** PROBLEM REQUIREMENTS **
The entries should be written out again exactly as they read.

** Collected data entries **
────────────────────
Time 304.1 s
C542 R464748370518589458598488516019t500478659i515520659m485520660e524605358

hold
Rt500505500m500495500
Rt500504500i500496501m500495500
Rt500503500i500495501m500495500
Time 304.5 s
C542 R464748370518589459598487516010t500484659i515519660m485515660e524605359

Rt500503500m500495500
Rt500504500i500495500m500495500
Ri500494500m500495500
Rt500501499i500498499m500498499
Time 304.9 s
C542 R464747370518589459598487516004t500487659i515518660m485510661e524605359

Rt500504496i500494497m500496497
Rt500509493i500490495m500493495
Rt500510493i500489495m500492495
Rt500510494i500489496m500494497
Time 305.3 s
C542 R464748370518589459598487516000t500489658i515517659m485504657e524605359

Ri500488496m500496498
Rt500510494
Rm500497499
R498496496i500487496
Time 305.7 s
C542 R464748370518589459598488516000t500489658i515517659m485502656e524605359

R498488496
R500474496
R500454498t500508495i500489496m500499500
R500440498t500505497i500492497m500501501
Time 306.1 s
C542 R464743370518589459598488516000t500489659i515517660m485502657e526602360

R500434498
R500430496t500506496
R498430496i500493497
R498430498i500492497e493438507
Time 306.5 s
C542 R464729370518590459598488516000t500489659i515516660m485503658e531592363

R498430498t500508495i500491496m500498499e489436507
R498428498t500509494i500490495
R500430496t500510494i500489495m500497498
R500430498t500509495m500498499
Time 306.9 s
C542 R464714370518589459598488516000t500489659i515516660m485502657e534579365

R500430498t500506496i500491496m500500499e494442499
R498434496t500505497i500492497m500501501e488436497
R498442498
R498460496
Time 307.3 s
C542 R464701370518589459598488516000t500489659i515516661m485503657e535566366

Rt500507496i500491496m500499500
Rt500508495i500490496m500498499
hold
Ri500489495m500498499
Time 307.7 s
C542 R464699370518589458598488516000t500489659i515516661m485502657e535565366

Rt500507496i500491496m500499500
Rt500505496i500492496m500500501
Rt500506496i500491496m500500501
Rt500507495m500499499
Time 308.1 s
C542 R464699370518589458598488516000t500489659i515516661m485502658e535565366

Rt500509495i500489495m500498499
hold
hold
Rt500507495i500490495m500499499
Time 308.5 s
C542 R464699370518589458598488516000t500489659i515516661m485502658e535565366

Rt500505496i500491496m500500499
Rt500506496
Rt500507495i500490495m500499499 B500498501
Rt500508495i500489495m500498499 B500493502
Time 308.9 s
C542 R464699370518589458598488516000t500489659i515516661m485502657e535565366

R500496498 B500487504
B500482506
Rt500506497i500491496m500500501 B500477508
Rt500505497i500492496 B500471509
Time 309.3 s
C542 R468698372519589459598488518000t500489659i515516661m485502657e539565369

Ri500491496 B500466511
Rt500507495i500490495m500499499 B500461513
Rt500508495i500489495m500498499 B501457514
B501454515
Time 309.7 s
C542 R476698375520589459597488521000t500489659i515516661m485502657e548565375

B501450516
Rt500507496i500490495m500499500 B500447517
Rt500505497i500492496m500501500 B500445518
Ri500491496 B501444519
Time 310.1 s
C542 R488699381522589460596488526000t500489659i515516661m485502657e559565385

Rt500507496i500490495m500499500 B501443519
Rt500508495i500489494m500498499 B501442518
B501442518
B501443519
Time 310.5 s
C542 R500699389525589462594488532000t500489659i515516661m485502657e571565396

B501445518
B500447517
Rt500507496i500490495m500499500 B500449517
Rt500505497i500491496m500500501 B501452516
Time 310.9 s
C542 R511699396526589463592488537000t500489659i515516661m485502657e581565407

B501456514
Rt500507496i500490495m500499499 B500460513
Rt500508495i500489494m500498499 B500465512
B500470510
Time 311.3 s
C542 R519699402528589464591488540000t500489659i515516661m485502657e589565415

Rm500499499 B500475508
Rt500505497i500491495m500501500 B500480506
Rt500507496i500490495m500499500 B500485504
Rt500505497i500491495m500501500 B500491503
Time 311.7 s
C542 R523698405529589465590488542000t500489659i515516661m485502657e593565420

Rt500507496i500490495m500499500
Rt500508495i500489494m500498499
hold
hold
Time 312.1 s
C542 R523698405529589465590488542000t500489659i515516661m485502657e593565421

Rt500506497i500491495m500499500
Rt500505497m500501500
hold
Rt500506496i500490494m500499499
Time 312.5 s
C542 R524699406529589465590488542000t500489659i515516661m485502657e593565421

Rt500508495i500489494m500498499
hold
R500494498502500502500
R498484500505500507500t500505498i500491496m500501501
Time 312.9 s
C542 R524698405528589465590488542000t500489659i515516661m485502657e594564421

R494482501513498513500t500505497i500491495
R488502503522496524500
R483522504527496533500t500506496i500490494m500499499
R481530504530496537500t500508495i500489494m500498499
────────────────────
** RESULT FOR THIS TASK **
Time 304.1 s
C542 R464748370518589458598488516019t500478659i515520659m485520660e524605358

hold
Rt500505500m500495500
Rt500504500i500496501m500495500
Rt500503500i500495501m500495500
Time 304.5 s
C542 R464748370518589459598487516010t500484659i515519660m485515660e524605359

Rt500503500m500495500
Rt500504500i500495500m500495500
Ri500494500m500495500
Rt500501499i500498499m500498499
Time 304.9 s
C542 R464747370518589459598487516004t500487659i515518660m485510661e524605359

Rt500504496i500494497m500496497
Rt500509493i500490495m500493495
Rt500510493i500489495m500492495
Rt500510494i500489496m500494497
Time 305.3 s
C542 R464748370518589459598487516000t500489658i515517659m485504657e524605359

Ri500488496m500496498
Rt500510494
Rm500497499
R498496496i500487496
Time 305.7 s
C542 R464748370518589459598488516000t500489658i515517659m485502656e524605359

R498488496
R500474496
R500454498t500508495i500489496m500499500
R500440498t500505497i500492497m500501501
Time 306.1 s
C542 R464743370518589459598488516000t500489659i515517660m485502657e526602360

R500434498
R500430496t500506496
R498430496i500493497
R498430498i500492497e493438507
Time 306.5 s
C542 R464729370518590459598488516000t500489659i515516660m485503658e531592363

R498430498t500508495i500491496m500498499e489436507
R498428498t500509494i500490495
R500430496t500510494i500489495m500497498
R500430498t500509495m500498499
Time 306.9 s
C542 R464714370518589459598488516000t500489659i515516660m485502657e534579365

R500430498t500506496i500491496m500500499e494442499
R498434496t500505497i500492497m500501501e488436497
R498442498
R498460496
Time 307.3 s
C542 R464701370518589459598488516000t500489659i515516661m485503657e535566366

Rt500507496i500491496m500499500
Rt500508495i500490496m500498499
hold
Ri500489495m500498499
Time 307.7 s
C542 R464699370518589458598488516000t500489659i515516661m485502657e535565366

Rt500507496i500491496m500499500
Rt500505496i500492496m500500501
Rt500506496i500491496m500500501
Rt500507495m500499499
Time 308.1 s
C542 R464699370518589458598488516000t500489659i515516661m485502658e535565366

Rt500509495i500489495m500498499
hold
hold
Rt500507495i500490495m500499499
Time 308.5 s
C542 R464699370518589458598488516000t500489659i515516661m485502658e535565366

Rt500505496i500491496m500500499
Rt500506496
Rt500507495i500490495m500499499 B500498501
Rt500508495i500489495m500498499 B500493502
Time 308.9 s
C542 R464699370518589458598488516000t500489659i515516661m485502657e535565366

R500496498 B500487504
B500482506
Rt500506497i500491496m500500501 B500477508
Rt500505497i500492496 B500471509
Time 309.3 s
C542 R468698372519589459598488518000t500489659i515516661m485502657e539565369

Ri500491496 B500466511
Rt500507495i500490495m500499499 B500461513
Rt500508495i500489495m500498499 B501457514
B501454515
Time 309.7 s
C542 R476698375520589459597488521000t500489659i515516661m485502657e548565375

B501450516
Rt500507496i500490495m500499500 B500447517
Rt500505497i500492496m500501500 B500445518
Ri500491496 B501444519
Time 310.1 s
C542 R488699381522589460596488526000t500489659i515516661m485502657e559565385

Rt500507496i500490495m500499500 B501443519
Rt500508495i500489494m500498499 B501442518
B501442518
B501443519
Time 310.5 s
C542 R500699389525589462594488532000t500489659i515516661m485502657e571565396

B501445518
B500447517
Rt500507496i500490495m500499500 B500449517
Rt500505497i500491496m500500501 B501452516
Time 310.9 s
C542 R511699396526589463592488537000t500489659i515516661m485502657e581565407

B501456514
Rt500507496i500490495m500499499 B500460513
Rt500508495i500489494m500498499 B500465512
B500470510
Time 311.3 s
C542 R519699402528589464591488540000t500489659i515516661m485502657e589565415

Rm500499499 B500475508
Rt500505497i500491495m500501500 B500480506
Rt500507496i500490495m500499500 B500485504
Rt500505497i500491495m500501500 B500491503
Time 311.7 s
C542 R523698405529589465590488542000t500489659i515516661m485502657e593565420

Rt500507496i500490495m500499500
Rt500508495i500489494m500498499
hold
hold
Time 312.1 s
C542 R523698405529589465590488542000t500489659i515516661m485502657e593565421

Rt500506497i500491495m500499500
Rt500505497m500501500
hold
Rt500506496i500490494m500499499
Time 312.5 s
C542 R524699406529589465590488542000t500489659i515516661m485502657e593565421

Rt500508495i500489494m500498499
hold
R500494498502500502500
R498484500505500507500t500505498i500491496m500501501
Time 312.9 s
C542 R524698405528589465590488542000t500489659i515516661m485502657e594564421

R494482501513498513500t500505497i500491495
R488502503522496524500
R483522504527496533500t500506496i500490494m500499499
R481530504530496537500t500508495i500489494m500498499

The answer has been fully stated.